If I didn’t say, loved one, how much I love you,
if I didn’t say how much and all the whys,
if I put it off till all of our todays ran out,
would there be too much pain to say goodbye?


If I didn’t lift you up
when you were discouraged,
feed you when you were too weak,
If I didn’t give you the words
Jesus said were most important,
when the time came to say goodbye,
how could I speak?


Sometimes in life we see death coming,
but too often it comes
and we didn’t know.
Since we might not see tomorrow
the people we care for today,
let’s not put off the loving words
that we owe.


“Let not your hearts be troubled. Believe in God; believe also in me. In my Father’s house are many rooms. If it were not so, would I have told you that I go to prepare a place for you? And if I go and prepare a place for you, I will come again and will take you to myself, that where I am you may be also. And you know the way to where I am going. Thomas said to him, “Lord, we do not know where you are going. How can we know the way?” Jesus said to him, “I am the way, and the truth, and the life. No one comes to the Father except through me. If you had known me, you would have known my Father also. From now on you do know him and have seen him.”
John 14:1-7 ESV

©Joel Tipple 7/6/2019

The Gardener’s Tree (Keeper of Memories)

Once there was a gardener who kept a great estate for a wealthy client. The gardener was very talented and did amazing things with his client’s grounds. He was especially adept at taking care of diseased plants. In fact, his reputation grew to the point that he often traveled to diagnose problems that other master gardeners could not fix. Over time his relationship with the estate owner grew so that he became like family to the man. He moved into a fine home adjoining the estate and was given an inheritance of the estate orchard when the owner passed away. This orchard was immense, and the gardener earned a good living, but he had a special relationship with a beautiful large apple tree in the center of the orchard. You see, it was the first thing he planted when he began working on the estate and he always treated it in a special way, with love and reverence. He even crafted a large tree house for his children in it. Whenever the family got together for picnics during fine weather, the tree was witness. Then, one season the tree began to exhibit some symptoms of disease. The gardener treated them, but eventually he realized that the tree’s sickness was beyond even his great talent. Eventually, the last leaf fell and rain in the form of the gardener’s tears touched the ground beneath where the apple tree’s branches yielded tasty apples and relief from the hot sun. Some time later the gardener began a project that kept him busy in his workshop for hours on end. He stayed up late many evenings until finally the project was completed.
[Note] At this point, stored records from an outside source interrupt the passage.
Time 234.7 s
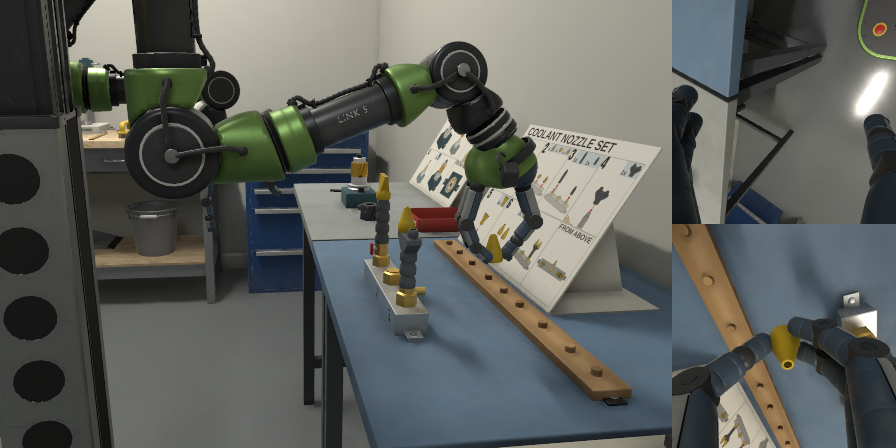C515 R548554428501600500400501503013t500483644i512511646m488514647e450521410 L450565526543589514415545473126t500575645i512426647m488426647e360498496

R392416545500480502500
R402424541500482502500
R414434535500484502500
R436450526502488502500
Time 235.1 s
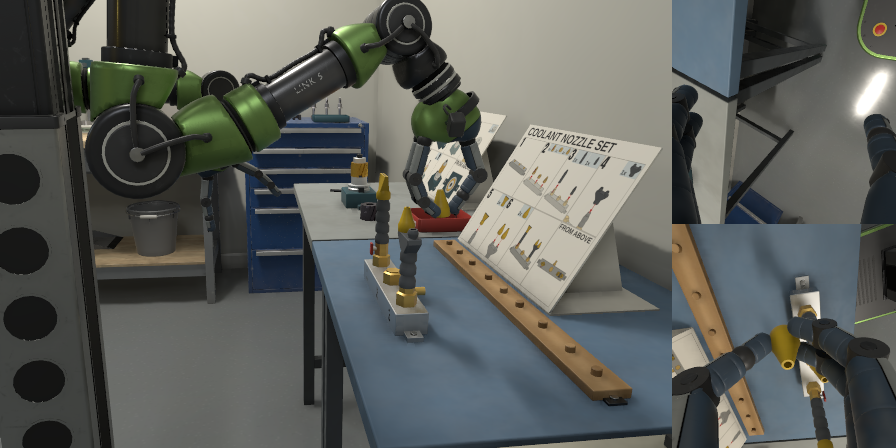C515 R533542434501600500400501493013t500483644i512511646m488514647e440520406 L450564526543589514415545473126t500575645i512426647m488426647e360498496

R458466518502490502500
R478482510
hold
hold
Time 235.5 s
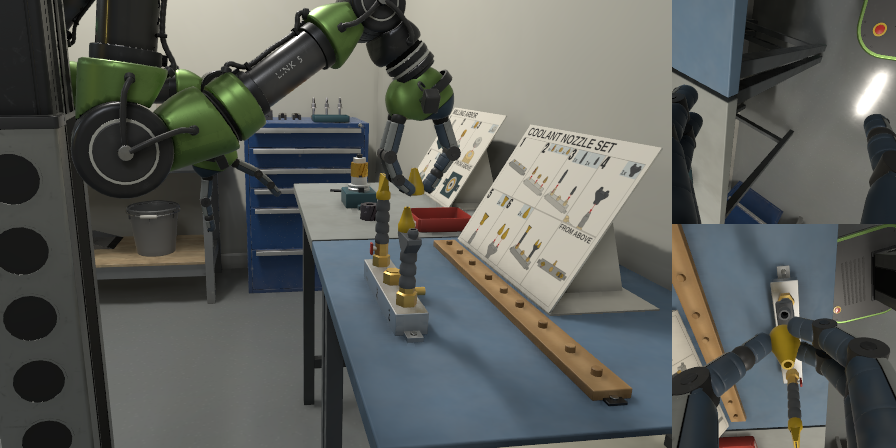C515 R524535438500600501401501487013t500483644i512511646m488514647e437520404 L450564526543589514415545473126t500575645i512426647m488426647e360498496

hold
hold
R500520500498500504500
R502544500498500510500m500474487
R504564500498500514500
It was a beautiful curio cabinet with intricate scroll work and inlaid glass for shelves and doors. He placed it at one end of the family dining room where everyone would see it when they shared meals. Inside he placed all of their favorite photos, the children growing up, graduating, getting married, loved friends. And so, the apple tree lived on, sheltering the family as it always had.

Memory Tree come shelter me,
in God’s orchard when I am gone.
Show heaven’s stars through your leaves once again,
then rustle with the wind at dawn.
Be the meeting place as my friends and family
move on to their reward.
You are God’s gift to me in heaven as you were on earth.